Difference between O(m log(log* n)) and O(m log* n) with iterative log function

Question 1

log* is the number of times you needed to take log in order to nullify the value.

It is NOT infinite time log. Taking infinite time logs will just result in negative number at the end, and then it will be undefined, which does not make sense here.

For example:

log*(2^1024) = 1 + log*(log(2^1024)) = 1 + log*(1024) = 1 + 1 + log*(log(1024) = 2 + log*(10)
             = 2 + 1 + log*(log(10)) = 3 + log*(3) = 3 + 1 + log*(log(3)) = 4 + log*(2)
             = 4 + 1 + log*(log(2)) = 5 + log*(1) = 5

now, on the other hand

 log(log*(2^1024)) = log(5) = 3

(In the above, all log are base 2, and I always took the ceil value of non integers, these assumption do not change the principle explained here)

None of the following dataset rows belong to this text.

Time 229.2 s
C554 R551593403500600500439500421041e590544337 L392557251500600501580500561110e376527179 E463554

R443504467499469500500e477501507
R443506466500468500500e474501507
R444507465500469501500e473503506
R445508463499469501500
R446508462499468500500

UPDATE (response to update in question):

You can't just make one extra log, because you need to introduce an extra improvement to your algorithm that is making it happen.

Your improvement from O(m log*(n)) to O(m log(log*(n)) did not came out of nowhere, it came out from some improvement to the algorithm. If you can find another improvement with similar behavior, you might be able to get O(m log(log(log*(n)))).

Question 2

The value of log* n is the number of log that are require for reducing n to 1. For base 2:
log* 16 = 1 + log* 4 = 2+ log* 2 = 3. While log(log* 16) is log 3.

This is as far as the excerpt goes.